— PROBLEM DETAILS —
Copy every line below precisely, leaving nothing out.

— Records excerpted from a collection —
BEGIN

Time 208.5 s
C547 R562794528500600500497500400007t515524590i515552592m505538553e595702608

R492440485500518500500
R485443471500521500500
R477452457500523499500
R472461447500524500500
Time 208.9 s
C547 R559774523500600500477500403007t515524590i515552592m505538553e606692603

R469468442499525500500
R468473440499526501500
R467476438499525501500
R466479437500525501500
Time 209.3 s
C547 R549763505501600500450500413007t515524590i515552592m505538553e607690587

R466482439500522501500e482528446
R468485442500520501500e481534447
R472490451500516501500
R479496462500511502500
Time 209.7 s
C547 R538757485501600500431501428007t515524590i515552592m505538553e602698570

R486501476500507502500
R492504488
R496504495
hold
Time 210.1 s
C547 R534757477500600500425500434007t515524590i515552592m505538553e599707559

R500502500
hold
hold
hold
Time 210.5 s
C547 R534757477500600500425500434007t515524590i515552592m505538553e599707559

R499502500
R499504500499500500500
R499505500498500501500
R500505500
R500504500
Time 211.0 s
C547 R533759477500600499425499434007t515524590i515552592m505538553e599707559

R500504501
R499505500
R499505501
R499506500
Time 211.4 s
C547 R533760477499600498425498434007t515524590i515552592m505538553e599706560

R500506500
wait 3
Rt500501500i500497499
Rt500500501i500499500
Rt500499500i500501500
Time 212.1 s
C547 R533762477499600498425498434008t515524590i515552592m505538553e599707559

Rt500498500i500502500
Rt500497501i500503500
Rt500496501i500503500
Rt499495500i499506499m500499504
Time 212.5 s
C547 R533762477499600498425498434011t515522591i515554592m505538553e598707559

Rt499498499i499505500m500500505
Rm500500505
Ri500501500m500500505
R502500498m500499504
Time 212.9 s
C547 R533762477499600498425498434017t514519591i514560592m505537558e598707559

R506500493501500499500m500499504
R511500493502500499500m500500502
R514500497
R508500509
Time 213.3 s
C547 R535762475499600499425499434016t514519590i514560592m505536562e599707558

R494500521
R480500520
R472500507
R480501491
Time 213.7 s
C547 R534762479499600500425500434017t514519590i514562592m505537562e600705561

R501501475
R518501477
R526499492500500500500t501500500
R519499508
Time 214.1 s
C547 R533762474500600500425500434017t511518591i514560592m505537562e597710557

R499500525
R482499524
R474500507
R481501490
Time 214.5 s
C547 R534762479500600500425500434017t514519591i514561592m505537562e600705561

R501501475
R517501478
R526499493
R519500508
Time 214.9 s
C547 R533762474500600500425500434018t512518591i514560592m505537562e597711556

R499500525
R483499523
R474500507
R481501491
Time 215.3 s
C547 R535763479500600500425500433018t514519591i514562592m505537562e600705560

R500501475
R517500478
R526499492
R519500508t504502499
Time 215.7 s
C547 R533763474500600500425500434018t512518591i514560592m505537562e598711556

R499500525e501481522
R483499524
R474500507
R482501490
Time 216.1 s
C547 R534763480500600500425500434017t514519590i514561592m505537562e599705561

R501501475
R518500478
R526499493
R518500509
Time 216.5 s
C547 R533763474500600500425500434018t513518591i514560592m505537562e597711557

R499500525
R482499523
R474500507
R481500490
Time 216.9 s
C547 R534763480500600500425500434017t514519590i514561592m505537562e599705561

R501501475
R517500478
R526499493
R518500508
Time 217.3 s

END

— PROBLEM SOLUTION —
Time 208.5 s
C547 R562794528500600500497500400007t515524590i515552592m505538553e595702608

R492440485500518500500
R485443471500521500500
R477452457500523499500
R472461447500524500500
Time 208.9 s
C547 R559774523500600500477500403007t515524590i515552592m505538553e606692603

R469468442499525500500
R468473440499526501500
R467476438499525501500
R466479437500525501500
Time 209.3 s
C547 R549763505501600500450500413007t515524590i515552592m505538553e607690587

R466482439500522501500e482528446
R468485442500520501500e481534447
R472490451500516501500
R479496462500511502500
Time 209.7 s
C547 R538757485501600500431501428007t515524590i515552592m505538553e602698570

R486501476500507502500
R492504488
R496504495
hold
Time 210.1 s
C547 R534757477500600500425500434007t515524590i515552592m505538553e599707559

R500502500
hold
hold
hold
Time 210.5 s
C547 R534757477500600500425500434007t515524590i515552592m505538553e599707559

R499502500
R499504500499500500500
R499505500498500501500
R500505500
R500504500
Time 211.0 s
C547 R533759477500600499425499434007t515524590i515552592m505538553e599707559

R500504501
R499505500
R499505501
R499506500
Time 211.4 s
C547 R533760477499600498425498434007t515524590i515552592m505538553e599706560

R500506500
wait 3
Rt500501500i500497499
Rt500500501i500499500
Rt500499500i500501500
Time 212.1 s
C547 R533762477499600498425498434008t515524590i515552592m505538553e599707559

Rt500498500i500502500
Rt500497501i500503500
Rt500496501i500503500
Rt499495500i499506499m500499504
Time 212.5 s
C547 R533762477499600498425498434011t515522591i515554592m505538553e598707559

Rt499498499i499505500m500500505
Rm500500505
Ri500501500m500500505
R502500498m500499504
Time 212.9 s
C547 R533762477499600498425498434017t514519591i514560592m505537558e598707559

R506500493501500499500m500499504
R511500493502500499500m500500502
R514500497
R508500509
Time 213.3 s
C547 R535762475499600499425499434016t514519590i514560592m505536562e599707558

R494500521
R480500520
R472500507
R480501491
Time 213.7 s
C547 R534762479499600500425500434017t514519590i514562592m505537562e600705561

R501501475
R518501477
R526499492500500500500t501500500
R519499508
Time 214.1 s
C547 R533762474500600500425500434017t511518591i514560592m505537562e597710557

R499500525
R482499524
R474500507
R481501490
Time 214.5 s
C547 R534762479500600500425500434017t514519591i514561592m505537562e600705561

R501501475
R517501478
R526499493
R519500508
Time 214.9 s
C547 R533762474500600500425500434018t512518591i514560592m505537562e597711556

R499500525
R483499523
R474500507
R481501491
Time 215.3 s
C547 R535763479500600500425500433018t514519591i514562592m505537562e600705560

R500501475
R517500478
R526499492
R519500508t504502499
Time 215.7 s
C547 R533763474500600500425500434018t512518591i514560592m505537562e598711556

R499500525e501481522
R483499524
R474500507
R482501490
Time 216.1 s
C547 R534763480500600500425500434017t514519590i514561592m505537562e599705561

R501501475
R518500478
R526499493
R518500509
Time 216.5 s
C547 R533763474500600500425500434018t513518591i514560592m505537562e597711557

R499500525
R482499523
R474500507
R481500490
Time 216.9 s
C547 R534763480500600500425500434017t514519590i514561592m505537562e599705561

R501501475
R517500478
R526499493
R518500508
Time 217.3 s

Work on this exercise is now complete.